Warren Buffett and Cathie Wood typically don’t agree much about portfolio construction. They rarely own the same company.
But there’s one growth stock that both investors love. Nu Holdings (NYSE:NU) is a Latin American fintech company. So we’re investing nearly $1.5 billion in this business. However, many investors have never even heard of this company.
You can take advantage of this ignorance and pick up stocks at incredible discounts.
This growth stock is proving to be a winner
It’s not often possible to buy proven growth stocks at reasonable valuations, even at discounted prices. That’s because once a growth trajectory begins, the market is quick to factor that proven potential into the stock price.
This is part of what makes growth investing so difficult. You can buy and hold stocks that increase their returns by 500% over the holding period. But even if the market were pricing in 600% growth, it could still underperform the market.
How can you discount a proven growth stock? Let’s take a look at a company the market is ignoring, like Nu Holdings. And that may be why the stock trades at just 32 times forward earnings, even though earnings have soared in recent years.
Nu’s problem isn’t a lack of high-profile investors. Buffett owns just over $1.4 billion in stock through his holding company Berkshire Hathaway, a position he has held since New’s initial public offering in 2021. Cathie Wood also owns approximately 1.5 million shares through her company ARK Invest. No, it’s worth about $20 million.
The problem is not scale. Nu currently has over 100 million customers. The problem is simply that Nu only operates in three countries: Brazil, Mexico, and Colombia. Unless you live in one of these countries, you’ve probably never heard of Nu or used its services.
What is Nu’s business? It is a fintech that provides a range of financial services directly to customers through their smartphones. That may not seem all that revolutionary now, but it was in Latin America in 2013.
At the time, a small number of limp incumbents controlled much of Latin America’s banking industry. Nu has taken the market by storm by offering more advanced services at a lower cost that anyone can use right from the device in their pocket.
There was clearly a lot of pent-up demand. Nu’s customer base grew from virtually zero to more than 100 million people in its first 10 years of business. Additionally, new product lines, including a crypto trading platform, reached over 1 million users in the first month of operation.
story continues
Suffice it to say that Nu’s financial position is strong.
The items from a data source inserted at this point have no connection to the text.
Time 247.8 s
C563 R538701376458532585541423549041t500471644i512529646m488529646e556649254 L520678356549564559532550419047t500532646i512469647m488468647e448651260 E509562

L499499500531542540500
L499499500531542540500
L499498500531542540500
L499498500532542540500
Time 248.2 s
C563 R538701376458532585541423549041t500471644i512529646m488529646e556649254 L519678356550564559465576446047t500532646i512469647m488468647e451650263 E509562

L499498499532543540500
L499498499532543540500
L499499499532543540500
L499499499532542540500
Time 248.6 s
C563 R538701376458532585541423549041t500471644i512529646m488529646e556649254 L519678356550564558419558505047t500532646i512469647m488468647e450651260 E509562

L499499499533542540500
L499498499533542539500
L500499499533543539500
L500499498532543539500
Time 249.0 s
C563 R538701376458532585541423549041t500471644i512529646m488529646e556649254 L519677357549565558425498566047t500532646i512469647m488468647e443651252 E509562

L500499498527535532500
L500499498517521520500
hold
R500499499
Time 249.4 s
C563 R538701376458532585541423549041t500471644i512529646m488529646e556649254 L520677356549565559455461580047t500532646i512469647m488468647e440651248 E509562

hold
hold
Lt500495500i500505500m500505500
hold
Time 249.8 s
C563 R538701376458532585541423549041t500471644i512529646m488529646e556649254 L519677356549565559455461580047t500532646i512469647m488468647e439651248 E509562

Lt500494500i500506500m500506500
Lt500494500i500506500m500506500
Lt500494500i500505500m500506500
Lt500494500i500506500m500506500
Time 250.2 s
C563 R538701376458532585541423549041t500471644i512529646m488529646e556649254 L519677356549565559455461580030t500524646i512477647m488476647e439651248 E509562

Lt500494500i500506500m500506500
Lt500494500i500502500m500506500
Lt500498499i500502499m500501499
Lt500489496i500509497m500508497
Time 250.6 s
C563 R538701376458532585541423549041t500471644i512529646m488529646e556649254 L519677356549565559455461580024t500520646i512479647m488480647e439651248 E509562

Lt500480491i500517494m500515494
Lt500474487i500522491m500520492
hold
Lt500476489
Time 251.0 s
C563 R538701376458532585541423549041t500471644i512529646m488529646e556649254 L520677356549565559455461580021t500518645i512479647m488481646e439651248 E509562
Two years ago, the company’s sales had just surpassed $2 billion. Today, that number is approaching $8 billion. Meanwhile, profits have turned positive, and we expect this trajectory to continue for years to come. For example, analysts expect earnings to grow by an average of 54% per year over the next five years.
NU EPS Dilution (TTM) Chart
Should you follow Wood and Buffett into Nu stock?
Nu has a great story, a proven track record, and a reputable platform on which to build. And its valuation (just 32 times forward earnings) is too good to ignore.
Just don’t expect this to go smoothly. After the IPO, Nu stock actually lost 70% of its value in the first year of trading. The stock has since fully recovered, but it’s a good reminder that fast-growing stocks are often at the mercy of market volatility. The multiples assigned to these companies can vary widely depending on market sentiment.
Like Mr. Buffett and Mr. Wood, I am a big fan of New Holdings as an investment. But as with most stocks, it’s patience that ultimately yields the greatest returns. Don’t buy unless you’re prepared to ride out the downturn.
Don’t miss out on this potentially lucrative second chance
Have you ever felt like you missed out on buying the most successful stocks? Then you’ll want to hear this.
On rare occasions, our team of expert analysts will issue a “Double Down” stock recommendation on a company we think is about to crash. If you’re already worried that you’re missing out on an investment opportunity, now is the best time to buy before it’s too late. And the numbers speak for themselves.
Amazon: If you invested $1,000 when it doubled in 2010, you would have earned $21,022. *
Apple: If you invested $1,000 when it doubled in 2008, you would have earned $43,329. *
Netflix: If you invested $1,000 when it doubled in 2004, you would have earned $393,839. *
We currently have “double down” alerts on three great companies, and we may not see an opportunity like this again anytime soon.
See 3 “Double Down” stocks »
*Stock Advisor will return as of October 7, 2024
Ryan Vanzo has no position in any stocks mentioned. The Motley Fool has a position in and recommends Berkshire Hathaway. The Motley Fool recommends Nu Holdings. The Motley Fool has a disclosure policy.